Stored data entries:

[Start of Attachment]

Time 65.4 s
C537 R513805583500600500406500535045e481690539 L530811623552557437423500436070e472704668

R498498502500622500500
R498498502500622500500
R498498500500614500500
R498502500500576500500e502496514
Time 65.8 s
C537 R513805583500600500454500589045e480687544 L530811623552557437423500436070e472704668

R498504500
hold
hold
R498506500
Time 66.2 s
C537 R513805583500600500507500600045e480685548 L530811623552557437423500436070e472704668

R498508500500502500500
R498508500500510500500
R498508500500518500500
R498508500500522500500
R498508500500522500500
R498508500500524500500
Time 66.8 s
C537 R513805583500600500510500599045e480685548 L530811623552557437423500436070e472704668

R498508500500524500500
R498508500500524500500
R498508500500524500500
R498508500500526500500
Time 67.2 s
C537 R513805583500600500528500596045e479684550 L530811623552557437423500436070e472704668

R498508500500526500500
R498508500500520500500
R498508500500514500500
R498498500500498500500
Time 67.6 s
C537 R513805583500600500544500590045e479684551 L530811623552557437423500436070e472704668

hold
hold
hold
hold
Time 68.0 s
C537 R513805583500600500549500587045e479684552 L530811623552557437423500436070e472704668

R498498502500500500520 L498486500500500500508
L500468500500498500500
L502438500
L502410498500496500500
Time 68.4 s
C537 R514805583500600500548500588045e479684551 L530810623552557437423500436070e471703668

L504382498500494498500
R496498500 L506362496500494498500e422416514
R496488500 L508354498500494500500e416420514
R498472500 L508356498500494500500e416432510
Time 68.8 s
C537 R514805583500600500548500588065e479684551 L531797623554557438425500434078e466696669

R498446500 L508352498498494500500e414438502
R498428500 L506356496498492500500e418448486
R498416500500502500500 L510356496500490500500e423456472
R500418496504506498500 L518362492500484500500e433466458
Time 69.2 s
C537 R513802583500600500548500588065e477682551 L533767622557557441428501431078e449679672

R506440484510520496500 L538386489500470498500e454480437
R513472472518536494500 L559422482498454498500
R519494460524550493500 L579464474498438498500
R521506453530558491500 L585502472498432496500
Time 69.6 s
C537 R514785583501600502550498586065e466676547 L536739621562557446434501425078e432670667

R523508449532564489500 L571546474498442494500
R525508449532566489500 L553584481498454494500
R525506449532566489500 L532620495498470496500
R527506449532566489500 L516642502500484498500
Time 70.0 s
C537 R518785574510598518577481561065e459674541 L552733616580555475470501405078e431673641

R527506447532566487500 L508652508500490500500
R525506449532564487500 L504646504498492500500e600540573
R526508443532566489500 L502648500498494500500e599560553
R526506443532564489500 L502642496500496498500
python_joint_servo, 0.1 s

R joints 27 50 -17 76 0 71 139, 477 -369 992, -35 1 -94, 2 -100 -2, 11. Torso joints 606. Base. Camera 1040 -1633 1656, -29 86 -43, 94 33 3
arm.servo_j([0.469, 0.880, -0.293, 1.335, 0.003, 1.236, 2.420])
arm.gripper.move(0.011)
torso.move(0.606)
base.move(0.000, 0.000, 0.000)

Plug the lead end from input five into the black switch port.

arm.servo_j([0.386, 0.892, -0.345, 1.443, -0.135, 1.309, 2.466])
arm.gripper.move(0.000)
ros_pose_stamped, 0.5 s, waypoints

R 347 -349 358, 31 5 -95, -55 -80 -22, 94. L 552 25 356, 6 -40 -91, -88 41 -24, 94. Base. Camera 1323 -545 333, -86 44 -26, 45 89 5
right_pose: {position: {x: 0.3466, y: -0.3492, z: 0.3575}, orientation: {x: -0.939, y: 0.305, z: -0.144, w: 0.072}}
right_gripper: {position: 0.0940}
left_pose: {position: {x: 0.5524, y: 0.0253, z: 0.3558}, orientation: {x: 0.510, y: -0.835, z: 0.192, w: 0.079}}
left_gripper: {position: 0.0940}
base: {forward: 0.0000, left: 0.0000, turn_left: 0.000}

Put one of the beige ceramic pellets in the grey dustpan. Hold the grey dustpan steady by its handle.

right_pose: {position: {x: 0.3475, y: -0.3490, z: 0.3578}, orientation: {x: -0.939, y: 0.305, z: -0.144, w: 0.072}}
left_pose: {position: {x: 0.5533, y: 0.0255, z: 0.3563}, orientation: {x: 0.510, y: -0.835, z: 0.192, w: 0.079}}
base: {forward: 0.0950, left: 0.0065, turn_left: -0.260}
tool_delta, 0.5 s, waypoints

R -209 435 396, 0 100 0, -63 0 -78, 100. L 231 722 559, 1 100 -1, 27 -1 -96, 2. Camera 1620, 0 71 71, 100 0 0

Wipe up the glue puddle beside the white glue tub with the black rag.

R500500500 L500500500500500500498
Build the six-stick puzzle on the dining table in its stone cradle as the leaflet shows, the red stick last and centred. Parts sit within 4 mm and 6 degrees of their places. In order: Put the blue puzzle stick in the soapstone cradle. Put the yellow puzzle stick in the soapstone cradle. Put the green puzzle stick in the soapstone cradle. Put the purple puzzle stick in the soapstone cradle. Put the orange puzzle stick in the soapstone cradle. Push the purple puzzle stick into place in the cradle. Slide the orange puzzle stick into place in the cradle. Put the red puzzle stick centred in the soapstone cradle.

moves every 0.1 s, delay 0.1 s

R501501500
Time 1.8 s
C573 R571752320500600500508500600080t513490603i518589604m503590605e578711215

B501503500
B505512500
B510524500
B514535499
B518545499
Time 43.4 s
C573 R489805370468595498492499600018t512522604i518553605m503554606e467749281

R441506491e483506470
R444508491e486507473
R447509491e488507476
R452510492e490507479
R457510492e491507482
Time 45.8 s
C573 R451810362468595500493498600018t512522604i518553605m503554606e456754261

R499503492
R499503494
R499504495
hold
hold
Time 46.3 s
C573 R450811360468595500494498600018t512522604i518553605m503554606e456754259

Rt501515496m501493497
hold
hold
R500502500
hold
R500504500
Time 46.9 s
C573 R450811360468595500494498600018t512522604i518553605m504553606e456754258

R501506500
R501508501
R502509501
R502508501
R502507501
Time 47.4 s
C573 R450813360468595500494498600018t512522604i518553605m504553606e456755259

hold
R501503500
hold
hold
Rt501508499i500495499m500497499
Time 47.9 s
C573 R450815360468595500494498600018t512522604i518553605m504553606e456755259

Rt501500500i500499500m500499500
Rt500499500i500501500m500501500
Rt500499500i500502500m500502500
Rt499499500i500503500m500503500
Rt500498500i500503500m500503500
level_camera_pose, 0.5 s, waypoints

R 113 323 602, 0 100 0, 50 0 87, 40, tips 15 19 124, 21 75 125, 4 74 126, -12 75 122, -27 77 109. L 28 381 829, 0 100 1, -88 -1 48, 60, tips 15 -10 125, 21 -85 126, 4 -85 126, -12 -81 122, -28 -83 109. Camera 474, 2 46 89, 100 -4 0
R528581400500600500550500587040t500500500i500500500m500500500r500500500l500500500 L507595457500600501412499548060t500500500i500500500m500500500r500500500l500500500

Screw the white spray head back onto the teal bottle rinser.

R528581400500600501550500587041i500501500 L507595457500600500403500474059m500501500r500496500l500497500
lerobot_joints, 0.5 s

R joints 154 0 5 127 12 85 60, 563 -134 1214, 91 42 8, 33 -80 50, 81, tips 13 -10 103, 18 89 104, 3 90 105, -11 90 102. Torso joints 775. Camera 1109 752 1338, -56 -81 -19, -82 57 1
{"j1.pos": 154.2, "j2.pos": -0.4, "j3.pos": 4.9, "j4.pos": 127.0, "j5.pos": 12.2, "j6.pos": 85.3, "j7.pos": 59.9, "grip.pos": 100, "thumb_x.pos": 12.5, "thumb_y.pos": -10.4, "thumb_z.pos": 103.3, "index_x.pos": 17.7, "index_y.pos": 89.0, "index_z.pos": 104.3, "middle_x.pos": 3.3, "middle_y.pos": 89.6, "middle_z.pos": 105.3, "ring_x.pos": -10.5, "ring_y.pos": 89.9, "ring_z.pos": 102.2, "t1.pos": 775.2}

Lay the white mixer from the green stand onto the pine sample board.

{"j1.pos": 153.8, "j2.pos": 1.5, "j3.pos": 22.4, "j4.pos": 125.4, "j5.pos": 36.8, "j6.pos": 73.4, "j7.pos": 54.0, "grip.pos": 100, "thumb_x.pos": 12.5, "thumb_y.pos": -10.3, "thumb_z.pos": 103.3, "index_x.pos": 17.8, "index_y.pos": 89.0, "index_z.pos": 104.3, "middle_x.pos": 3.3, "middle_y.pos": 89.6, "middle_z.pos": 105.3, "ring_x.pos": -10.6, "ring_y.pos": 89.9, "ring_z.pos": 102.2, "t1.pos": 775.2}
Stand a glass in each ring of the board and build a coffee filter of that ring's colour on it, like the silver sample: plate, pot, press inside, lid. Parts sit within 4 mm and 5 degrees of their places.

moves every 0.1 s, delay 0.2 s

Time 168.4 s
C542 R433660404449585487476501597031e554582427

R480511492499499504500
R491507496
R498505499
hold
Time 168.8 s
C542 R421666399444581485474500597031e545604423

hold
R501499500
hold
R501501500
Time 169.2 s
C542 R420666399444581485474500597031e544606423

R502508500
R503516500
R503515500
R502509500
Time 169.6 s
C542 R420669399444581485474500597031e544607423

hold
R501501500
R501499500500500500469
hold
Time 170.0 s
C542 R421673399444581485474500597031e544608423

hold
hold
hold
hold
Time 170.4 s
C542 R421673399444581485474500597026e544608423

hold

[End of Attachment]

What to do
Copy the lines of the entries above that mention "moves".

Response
moves every 0.1 s, delay 0.1 s
moves every 0.1 s, delay 0.2 s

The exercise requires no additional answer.